It will be a bit of a reunion when twin brother cellists Pei-Sian and Pei-Jee Ng arrive in Brisbane to perform with the Singapore Symphony Orchestra.
The internationally acclaimed orchestra will feature teenage violin sensation Chloe Chua in its highly anticipated Australian debut, performing in the QPAC Concert Hall on February 16.
The concert will be conducted by SSO’s visionary music director Hans Graf, delivering a final flourish before passing the baton next year to incoming music director, Finnish conductor Hannu Lintu.
Also performing as a soloist is Pei-Sian Ng with twin brother Pei-Jee sitting in the orchestra as a guest artist.
“Pei-Jee is principal cellist for the Royal Scottish National Orchestra,” Pei-Sian Ng explains. “He’ll be guest principal cellist on this tour as I’m a soloist. We love playing together and I always thought our careers would be together but I’m in Singapore and he’s in Scotland.”
So the Australian tour of the SSO is a bit of a reunion for the Australian brothers, with the Brisbane concert an opportunity to be back in the city where they both studied. As teenagers, the brothers attended the Queensland Conservatorium, Griffith University, and played with Queensland Youth Orchestras under the late great John Curro.
“We will stay one more day after the concert,” Pei-Sian Ng says. “We will do a bit of retracing your steps. We’ll walk along South Bank, take a ferry … I can’t wait.”
When we chat by phone it’s early in Singapore and Pei-Sian Ng is a bit bleary.
“Since it is Chinese New Year there are a lot of parties going on and we like to play Mah Jong until late,” he says. “So my brain is a bit slow this morning.”
Staying up late playing Mah Jong sounds like fun. Hardworking musicians need a break now and then. But soon he will be on a plane because the Australian tour starts at the Sydney Opera House on February 12 before heading to Melbourne and finishing with a flourish in Brisbane.
The talented 40-year-old is Australian-born but has been living and working in Singapore for 15 years, travelling the world with the SSO. His companion on the flight will be his new cello, which is really a very old cello made about 1720 by Italian master Francesco Goffriller.
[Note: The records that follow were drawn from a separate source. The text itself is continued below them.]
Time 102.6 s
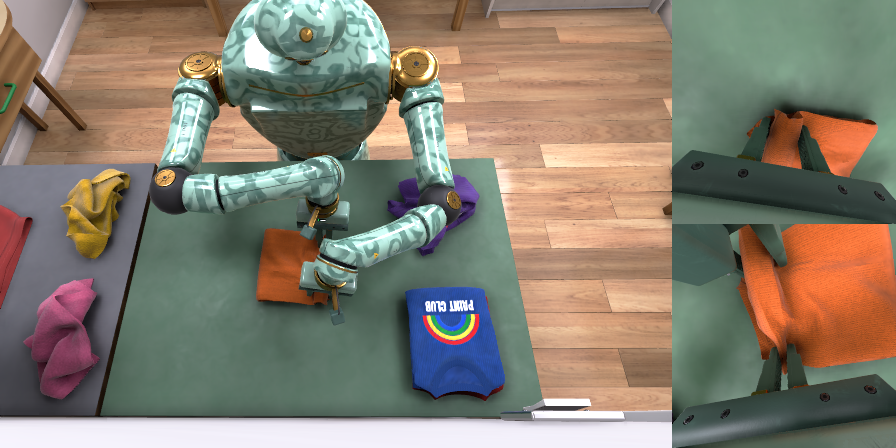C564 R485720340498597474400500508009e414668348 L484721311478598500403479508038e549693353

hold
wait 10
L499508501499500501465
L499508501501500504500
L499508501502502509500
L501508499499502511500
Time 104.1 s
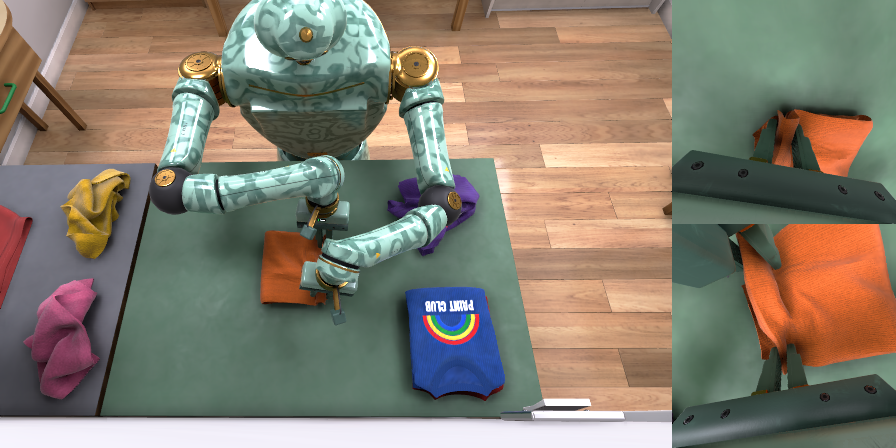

“I have a seat on the Singapore Airlines flight for my cello,” Ng says. “I bought it at auction in London last October. The instruments are transported inside secure boxes, but as a soloist I need to get there and start rehearsing, so I will keep it close.” And make sure it is safe.
Ng is part of an international fraternity of star cellists and is friends with artists such as German cellist Daniel Muller-Schottt (who previously owned the cello Ng recently acquired) and superstar Yo-Yo Ma. Ng played with Ma in Singapore once when his parents, who had come from Australia, were in the audience.
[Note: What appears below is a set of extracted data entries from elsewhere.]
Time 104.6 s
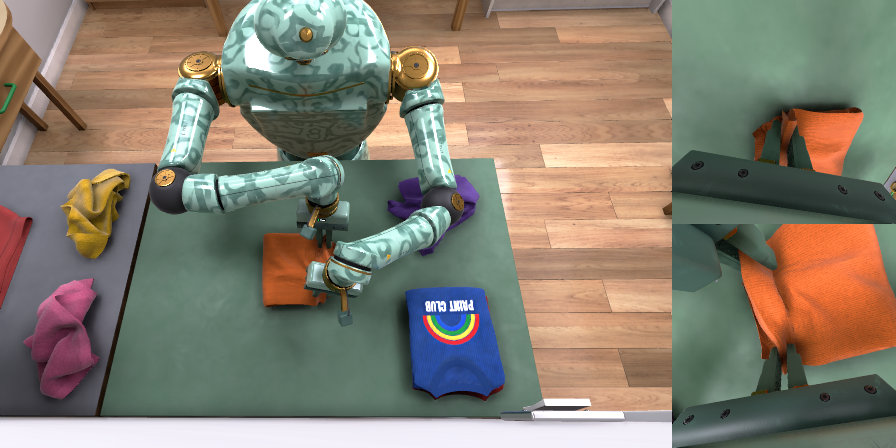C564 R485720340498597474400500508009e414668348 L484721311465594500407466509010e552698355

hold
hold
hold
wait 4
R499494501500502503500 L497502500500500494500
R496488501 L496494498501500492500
“Yo-Yo Ma was so great because he had this microphone set up and he started talking about my parents and asked them to stand up,” Ng recalls. “He said what a lot they had done to support me and he was wonderful. He is larger than life.”
In Brisbane, the SSO will be playing romantic masterpieces by Tchaikovsky (his Fifth Symphony), Brahms and Koh Cheng Jin, a Singaporean composer. Koh’s piece will feature the Yangqin (Chinese dulcimer) in an evocation of the Singapore Firefly’s golden appearance and mysterious allure.
Ng’s star turn will be the Brahms Concerto for Violin & cello in A minor, Op. 102. He will be joined by 18-year-old sensation Chloe Chua performing what was Brahms’ final orchestral work written in 1887.
“Chloe is amazing,” Ng says. “She’s like an angel of the violin. She has this amazing clarity of mind and instinct.”
The SSO was founded in 1979 and was recognised as one of the world’s best orchestras by the BBC Music Magazine in 2023.
The brothers Ng don’t get to play on stage together as much as they would like or as much as they did when they were young, so this will be rather a special family affair for them.
Keep an eye out for them the day after the concert, as they soak up the sights of Brisbane again.
Singapore Symphony Orchestra, Concert Hall, QPAC, February 16, 3pm.